Entergy’s Pilgrim reactor–the latest victim of nuclear power’s increasingly wretched economics, not to mention sustained citizen activism. Photo by Enformable.
A generation or so ago, New England was one of the most nuclear-dependent regions in the nation. If one defines New England as including New York, then that relatively small corner of the U.S. map was home to 15 commercial nuclear reactors 25 years ago–only the state of Illinois had a more concentrated nuclear presence; regionally, no other area is even close to that concentration on a square-mile basis.
Today, New England is leading the nation away from nuclear power, and toward the energy efficient, renewables-powered system of the 21st century. Today’s news from Entergy that it will close its Pilgrim reactor by mid-2019–and probably a whole lot sooner–is just the latest manifestation of that process, and it’s a process that is accelerating.

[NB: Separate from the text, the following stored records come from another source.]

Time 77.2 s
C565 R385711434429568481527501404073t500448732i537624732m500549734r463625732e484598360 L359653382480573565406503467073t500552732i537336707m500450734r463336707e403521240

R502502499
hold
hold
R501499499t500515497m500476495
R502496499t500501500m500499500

It is probably not a coincidence that for the past 25 years, New England has been home to the most active and aggressive anti-nuclear movement in the U.S. When people band together, work together, and stick to it: good things happen.

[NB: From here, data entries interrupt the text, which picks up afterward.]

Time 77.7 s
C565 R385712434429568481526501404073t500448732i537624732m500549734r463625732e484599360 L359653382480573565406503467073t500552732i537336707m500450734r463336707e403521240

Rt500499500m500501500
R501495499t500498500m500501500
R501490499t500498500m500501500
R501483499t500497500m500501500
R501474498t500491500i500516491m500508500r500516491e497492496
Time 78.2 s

The shutdowns started with Yankee Rowe in 1992, which wanted to become the first reactor in the U.S. to receive a 20-year license extension and instead closed for good when Citizens Awareness Network proved it was too unsafe to operate. Then came Millstone-1, followed by Connecticut Yankee and Maine Yankee in 1996. Last year, it was Vermont Yankee that ended operations.
It is true, on one hand, that the poor economics of nuclear power have come home to roost particularly hard in New England, and that at the root of every shutdown in the region has been the reactors’ inability to compete in the marketplace. But it is just as true that those economics exist elsewhere in the country–just check Illinois, for example–and the shutdowns have been much slower elsewhere. The citizens’ actions have made a real difference–and the lesson is they can elsewhere too.

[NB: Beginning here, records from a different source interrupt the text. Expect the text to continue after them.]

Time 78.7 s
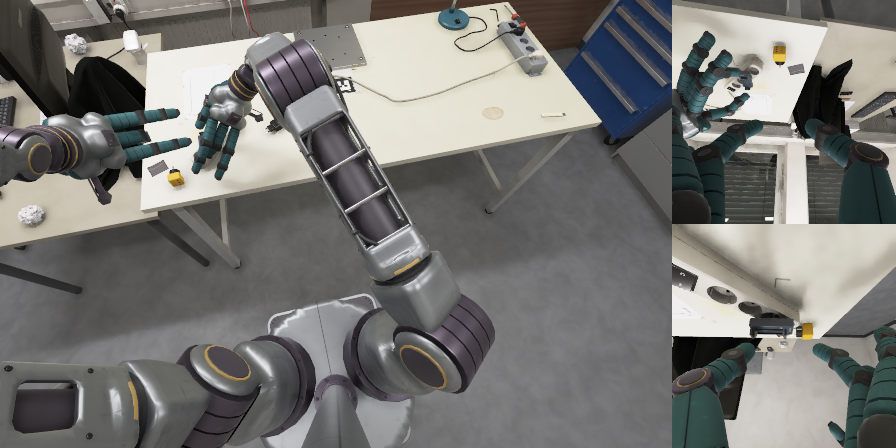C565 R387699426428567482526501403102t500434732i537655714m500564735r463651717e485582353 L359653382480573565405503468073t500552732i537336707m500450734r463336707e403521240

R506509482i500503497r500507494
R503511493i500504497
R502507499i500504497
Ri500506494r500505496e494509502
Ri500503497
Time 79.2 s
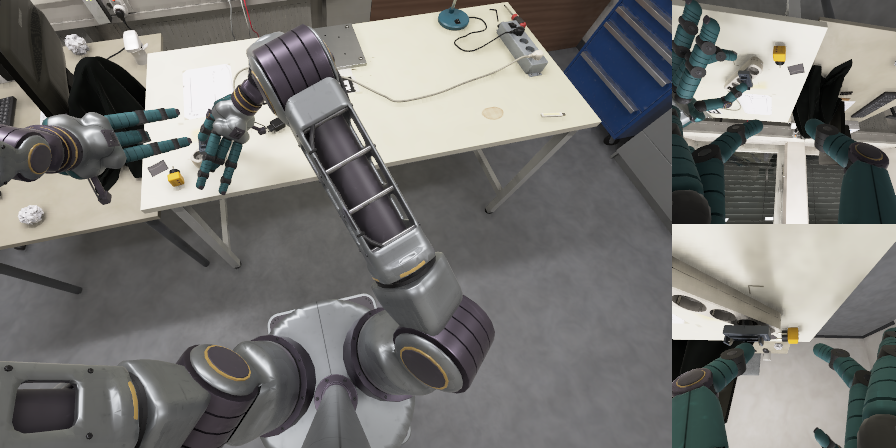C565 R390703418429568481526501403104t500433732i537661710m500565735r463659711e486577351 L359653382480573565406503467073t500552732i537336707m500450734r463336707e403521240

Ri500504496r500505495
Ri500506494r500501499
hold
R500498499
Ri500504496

In Pilgrim’s case, Entergy admits it is losing $10-40 million (and think the higher figure) per year just trying to run that obsolete Fukushima-clone reactor. And actually trying to bring Pilgrim up to basic NRC safety standards, which it does not meet–the NRC has rated Pilgrim and two other Entergy reactors in Arkansas as the worst in the nation–would cost many millions more. So for Entergy, the decision was easy: cut its losses now, and avoid spending money to make the safety improvements.
Cutting its losses now is why Pilgrim is not likely to actually operate until mid-2019, as its shutdown announcement indicated. That date is when Entergy has promised the New England grid that it would provide power from Pilgrim. But doing so would cost Entergy a lot of money; if the company can get out of those commitments, it will be happy to do so. And it’s highly likely other capacity can be brought in, probably by mid-2017, to take Pilgrim’s place.